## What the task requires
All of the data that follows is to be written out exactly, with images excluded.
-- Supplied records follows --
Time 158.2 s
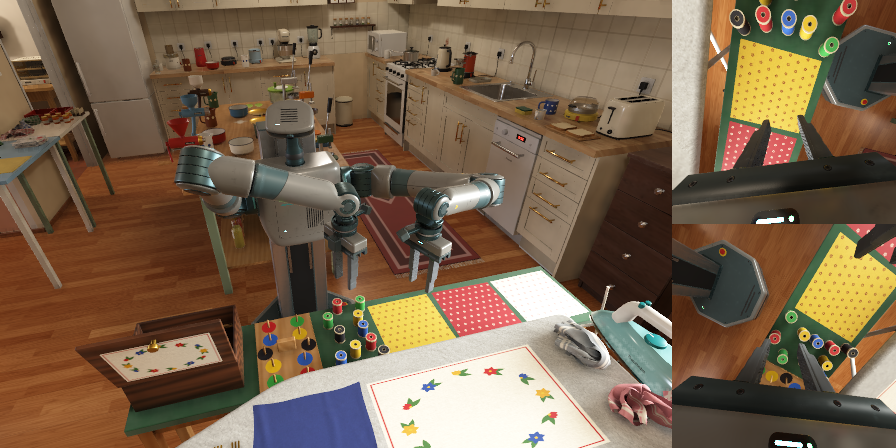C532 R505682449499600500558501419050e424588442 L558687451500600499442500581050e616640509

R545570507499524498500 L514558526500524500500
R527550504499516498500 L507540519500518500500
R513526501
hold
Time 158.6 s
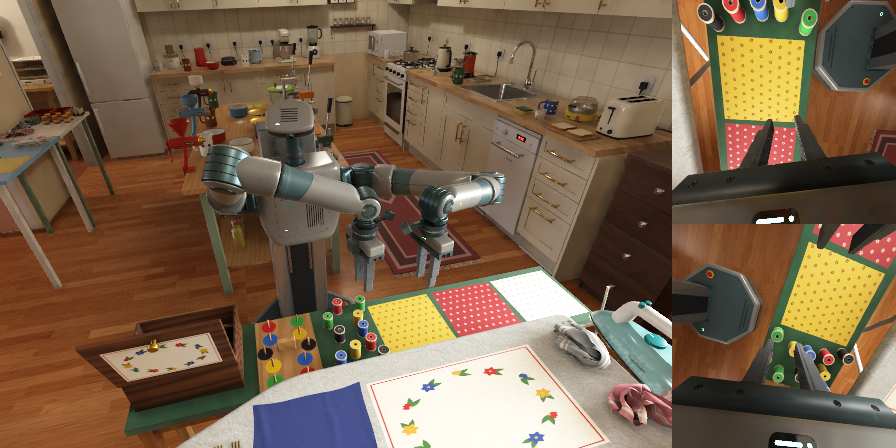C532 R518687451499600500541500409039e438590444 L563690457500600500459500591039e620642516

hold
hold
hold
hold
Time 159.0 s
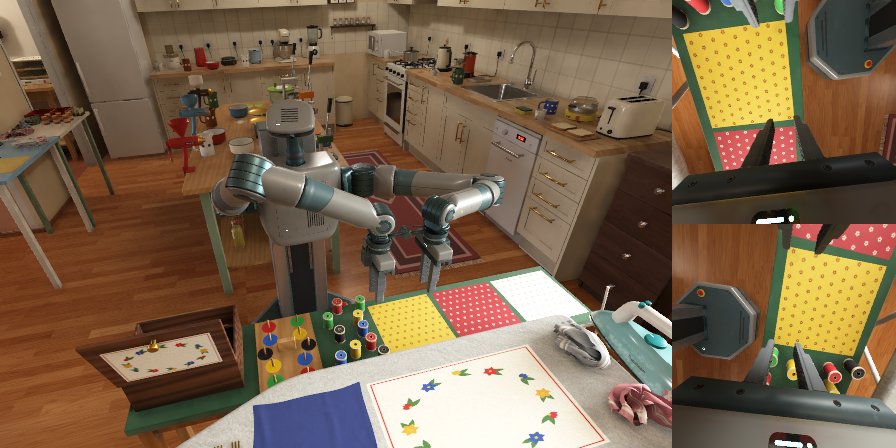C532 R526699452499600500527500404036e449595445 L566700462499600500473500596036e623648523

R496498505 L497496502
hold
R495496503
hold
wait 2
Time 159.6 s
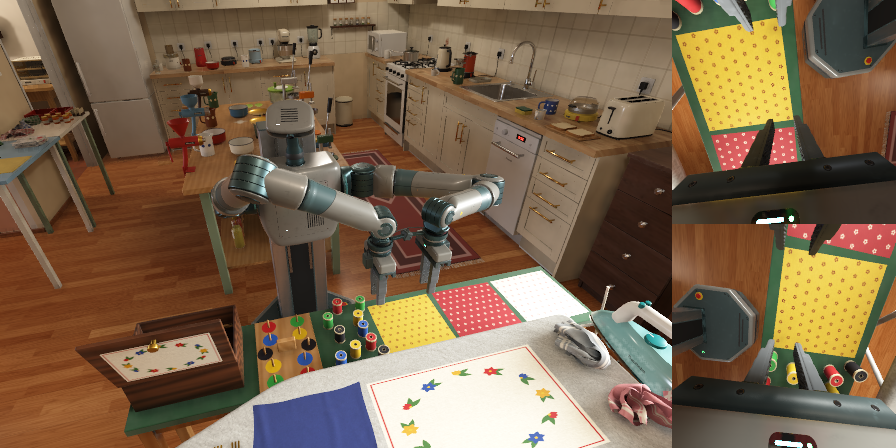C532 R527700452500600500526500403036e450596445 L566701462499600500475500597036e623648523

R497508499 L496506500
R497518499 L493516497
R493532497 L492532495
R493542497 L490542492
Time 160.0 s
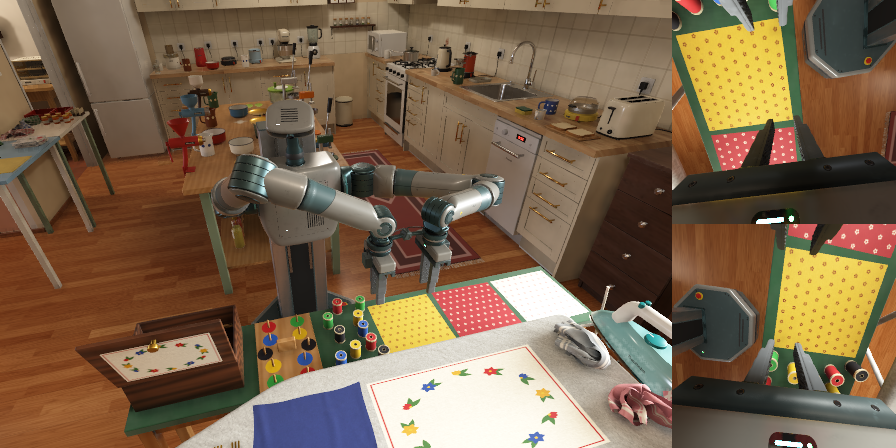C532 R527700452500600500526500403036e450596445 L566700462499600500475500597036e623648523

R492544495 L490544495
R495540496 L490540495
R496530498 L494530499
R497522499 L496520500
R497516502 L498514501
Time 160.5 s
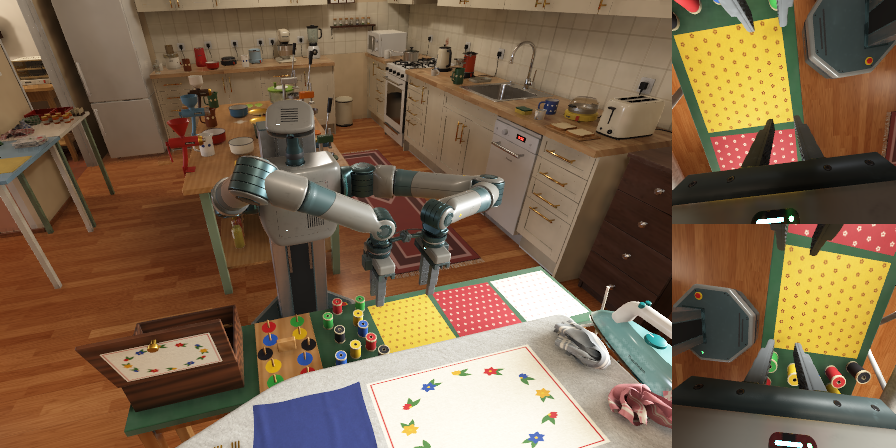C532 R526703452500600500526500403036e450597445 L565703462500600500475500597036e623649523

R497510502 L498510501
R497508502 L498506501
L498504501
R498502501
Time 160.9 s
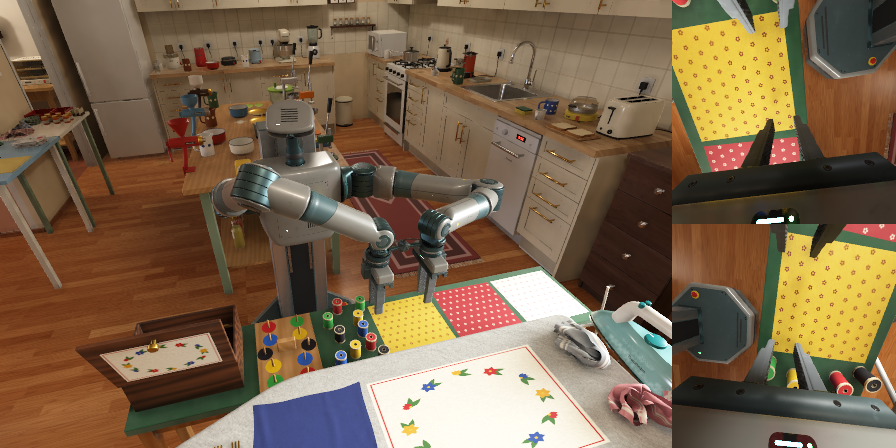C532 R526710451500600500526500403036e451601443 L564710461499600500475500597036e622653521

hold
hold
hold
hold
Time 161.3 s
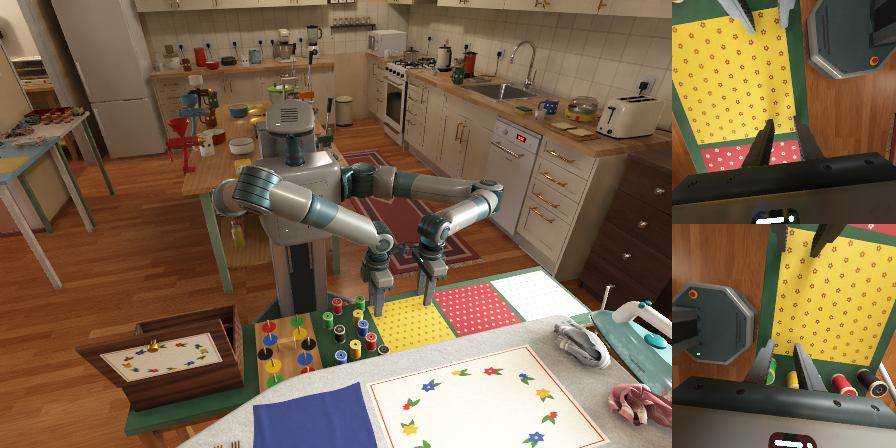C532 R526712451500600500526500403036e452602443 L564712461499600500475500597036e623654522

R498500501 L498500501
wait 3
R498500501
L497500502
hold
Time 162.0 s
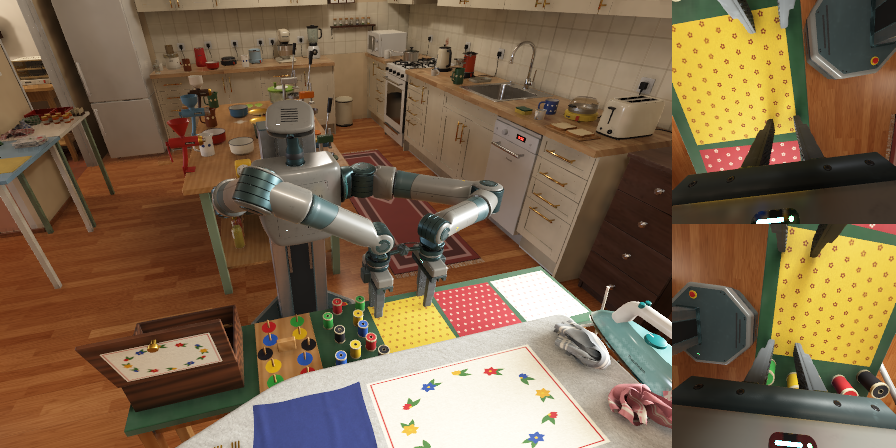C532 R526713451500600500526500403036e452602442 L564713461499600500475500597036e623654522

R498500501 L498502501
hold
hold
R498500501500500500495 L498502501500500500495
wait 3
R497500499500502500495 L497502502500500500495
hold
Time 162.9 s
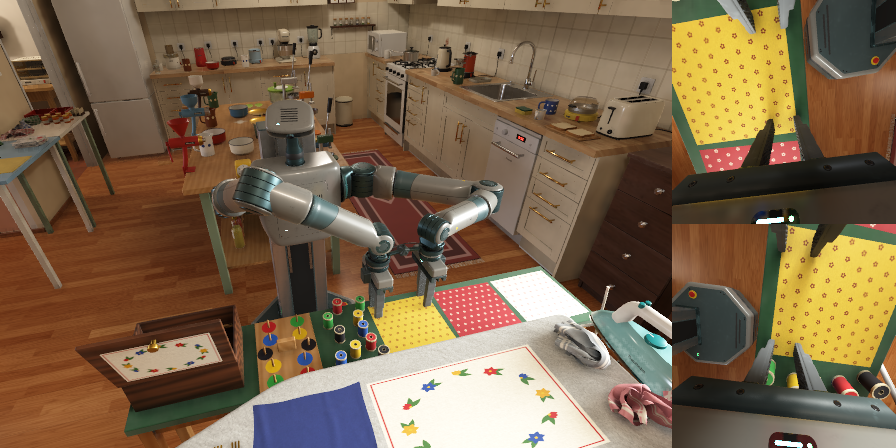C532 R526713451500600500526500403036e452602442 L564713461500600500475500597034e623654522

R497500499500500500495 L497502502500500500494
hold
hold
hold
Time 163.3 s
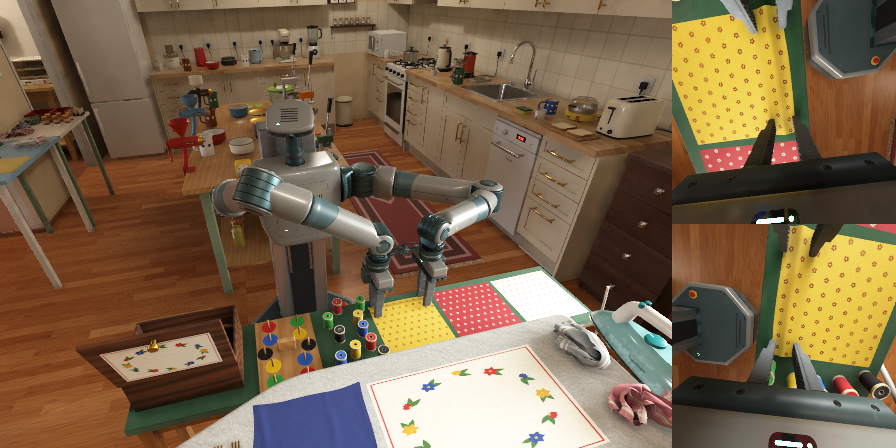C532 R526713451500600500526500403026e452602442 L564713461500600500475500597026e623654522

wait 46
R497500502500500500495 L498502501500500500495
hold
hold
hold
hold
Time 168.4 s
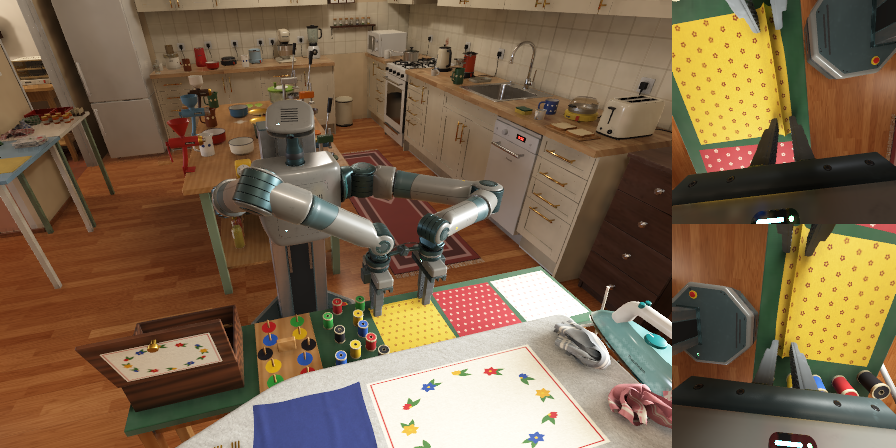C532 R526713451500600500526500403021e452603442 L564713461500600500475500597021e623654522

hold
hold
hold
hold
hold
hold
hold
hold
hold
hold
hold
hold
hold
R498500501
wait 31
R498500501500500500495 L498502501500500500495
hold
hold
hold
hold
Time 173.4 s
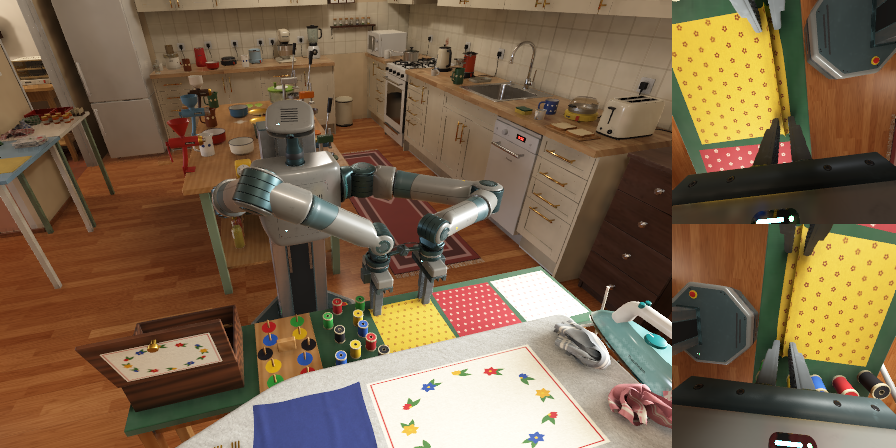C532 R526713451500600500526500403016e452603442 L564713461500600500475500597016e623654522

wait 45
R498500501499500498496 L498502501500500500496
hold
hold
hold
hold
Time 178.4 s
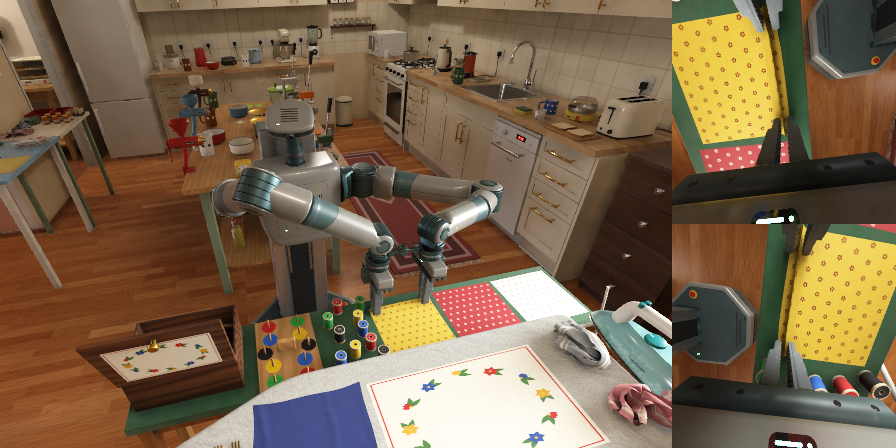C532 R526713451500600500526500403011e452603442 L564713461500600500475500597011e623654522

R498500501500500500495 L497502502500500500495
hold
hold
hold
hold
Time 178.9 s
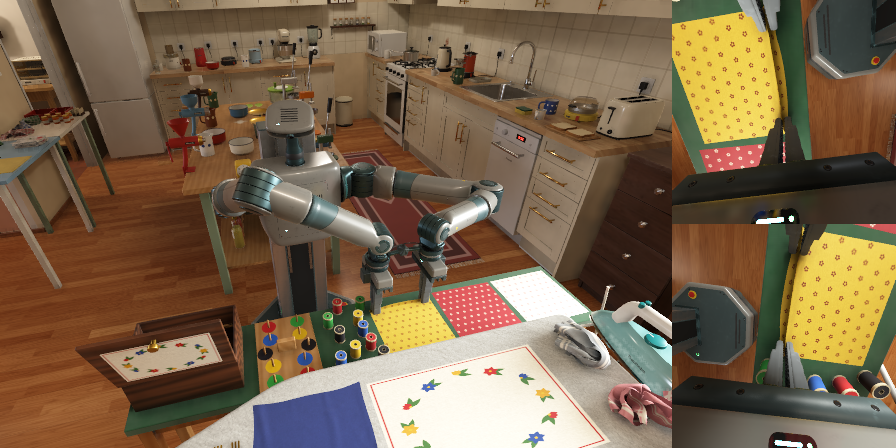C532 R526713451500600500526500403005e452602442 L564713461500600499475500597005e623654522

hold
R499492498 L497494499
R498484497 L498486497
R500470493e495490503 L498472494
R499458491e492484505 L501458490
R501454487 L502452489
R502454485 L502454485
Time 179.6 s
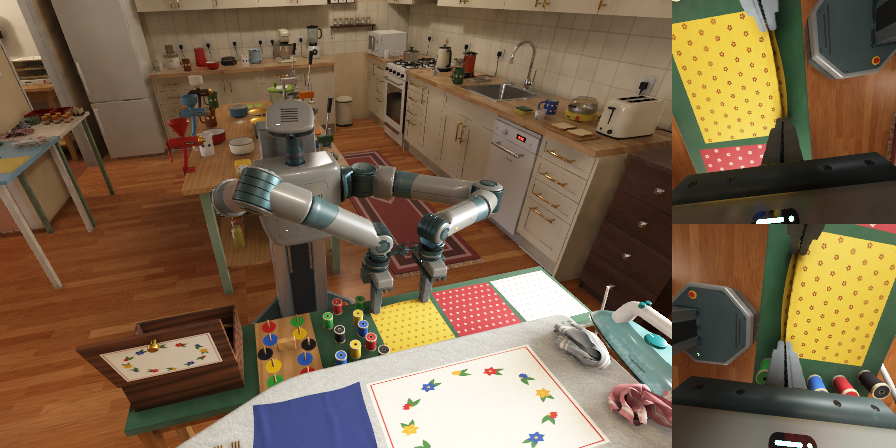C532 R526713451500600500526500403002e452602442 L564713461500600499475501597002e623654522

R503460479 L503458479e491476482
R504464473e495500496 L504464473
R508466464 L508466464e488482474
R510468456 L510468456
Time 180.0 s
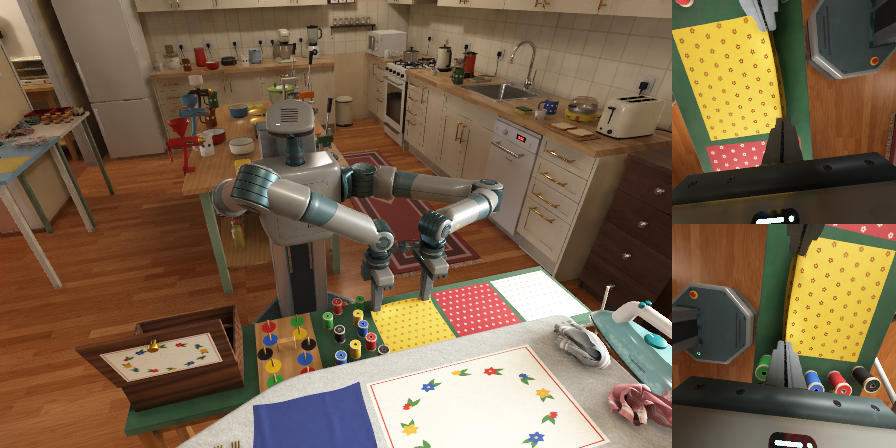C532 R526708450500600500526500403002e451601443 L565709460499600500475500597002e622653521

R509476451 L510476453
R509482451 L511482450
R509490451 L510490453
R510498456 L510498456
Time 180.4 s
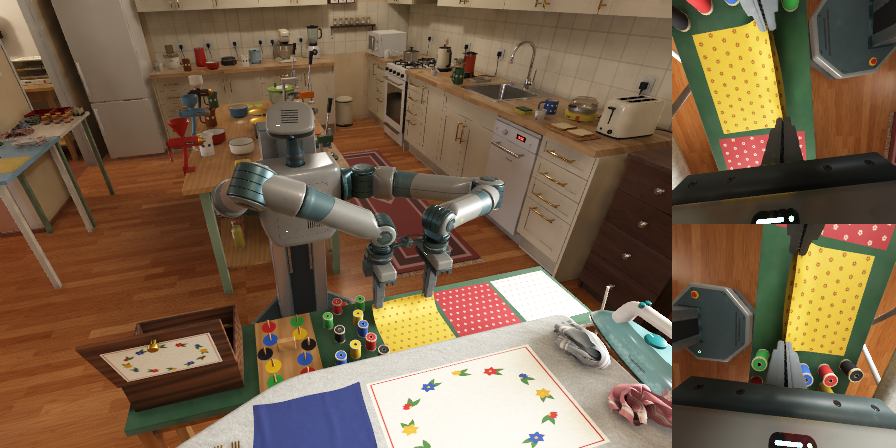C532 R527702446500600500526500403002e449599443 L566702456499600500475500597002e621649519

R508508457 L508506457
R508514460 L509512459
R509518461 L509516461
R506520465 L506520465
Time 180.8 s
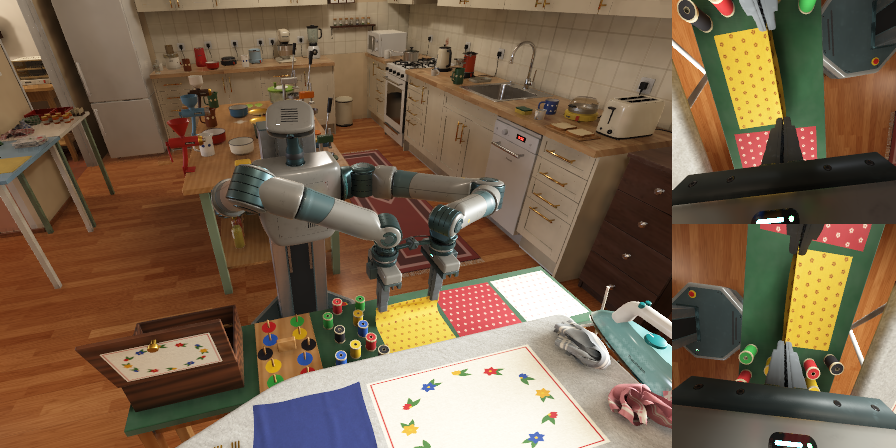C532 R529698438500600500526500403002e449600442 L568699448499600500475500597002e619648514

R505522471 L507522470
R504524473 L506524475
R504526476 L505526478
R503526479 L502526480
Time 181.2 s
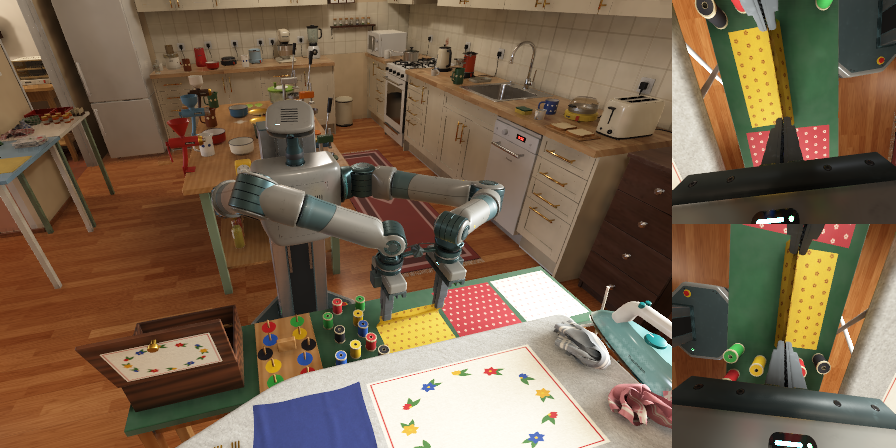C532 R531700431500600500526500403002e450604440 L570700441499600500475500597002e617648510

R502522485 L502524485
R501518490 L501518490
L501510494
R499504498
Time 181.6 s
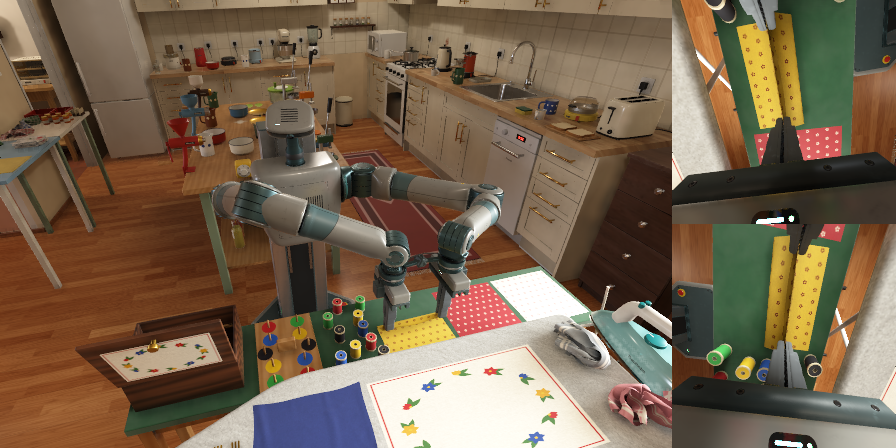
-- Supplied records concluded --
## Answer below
Time 158.2 s
C532 R505682449499600500558501419050e424588442 L558687451500600499442500581050e616640509

R545570507499524498500 L514558526500524500500
R527550504499516498500 L507540519500518500500
R513526501
hold
Time 158.6 s
C532 R518687451499600500541500409039e438590444 L563690457500600500459500591039e620642516

hold
hold
hold
hold
Time 159.0 s
C532 R526699452499600500527500404036e449595445 L566700462499600500473500596036e623648523

R496498505 L497496502
hold
R495496503
hold
wait 2
Time 159.6 s
C532 R527700452500600500526500403036e450596445 L566701462499600500475500597036e623648523

R497508499 L496506500
R497518499 L493516497
R493532497 L492532495
R493542497 L490542492
Time 160.0 s
C532 R527700452500600500526500403036e450596445 L566700462499600500475500597036e623648523

R492544495 L490544495
R495540496 L490540495
R496530498 L494530499
R497522499 L496520500
R497516502 L498514501
Time 160.5 s
C532 R526703452500600500526500403036e450597445 L565703462500600500475500597036e623649523

R497510502 L498510501
R497508502 L498506501
L498504501
R498502501
Time 160.9 s
C532 R526710451500600500526500403036e451601443 L564710461499600500475500597036e622653521

hold
hold
hold
hold
Time 161.3 s
C532 R526712451500600500526500403036e452602443 L564712461499600500475500597036e623654522

R498500501 L498500501
wait 3
R498500501
L497500502
hold
Time 162.0 s
C532 R526713451500600500526500403036e452602442 L564713461499600500475500597036e623654522

R498500501 L498502501
hold
hold
R498500501500500500495 L498502501500500500495
wait 3
R497500499500502500495 L497502502500500500495
hold
Time 162.9 s
C532 R526713451500600500526500403036e452602442 L564713461500600500475500597034e623654522

R497500499500500500495 L497502502500500500494
hold
hold
hold
Time 163.3 s
C532 R526713451500600500526500403026e452602442 L564713461500600500475500597026e623654522

wait 46
R497500502500500500495 L498502501500500500495
hold
hold
hold
hold
Time 168.4 s
C532 R526713451500600500526500403021e452603442 L564713461500600500475500597021e623654522

hold
hold
hold
hold
hold
hold
hold
hold
hold
hold
hold
hold
hold
R498500501
wait 31
R498500501500500500495 L498502501500500500495
hold
hold
hold
hold
Time 173.4 s
C532 R526713451500600500526500403016e452603442 L564713461500600500475500597016e623654522

wait 45
R498500501499500498496 L498502501500500500496
hold
hold
hold
hold
Time 178.4 s
C532 R526713451500600500526500403011e452603442 L564713461500600500475500597011e623654522

R498500501500500500495 L497502502500500500495
hold
hold
hold
hold
Time 178.9 s
C532 R526713451500600500526500403005e452602442 L564713461500600499475500597005e623654522

hold
R499492498 L497494499
R498484497 L498486497
R500470493e495490503 L498472494
R499458491e492484505 L501458490
R501454487 L502452489
R502454485 L502454485
Time 179.6 s
C532 R526713451500600500526500403002e452602442 L564713461500600499475501597002e623654522

R503460479 L503458479e491476482
R504464473e495500496 L504464473
R508466464 L508466464e488482474
R510468456 L510468456
Time 180.0 s
C532 R526708450500600500526500403002e451601443 L565709460499600500475500597002e622653521

R509476451 L510476453
R509482451 L511482450
R509490451 L510490453
R510498456 L510498456
Time 180.4 s
C532 R527702446500600500526500403002e449599443 L566702456499600500475500597002e621649519

R508508457 L508506457
R508514460 L509512459
R509518461 L509516461
R506520465 L506520465
Time 180.8 s
C532 R529698438500600500526500403002e449600442 L568699448499600500475500597002e619648514

R505522471 L507522470
R504524473 L506524475
R504526476 L505526478
R503526479 L502526480
Time 181.2 s
C532 R531700431500600500526500403002e450604440 L570700441499600500475500597002e617648510

R502522485 L502524485
R501518490 L501518490
L501510494
R499504498
Time 181.6 s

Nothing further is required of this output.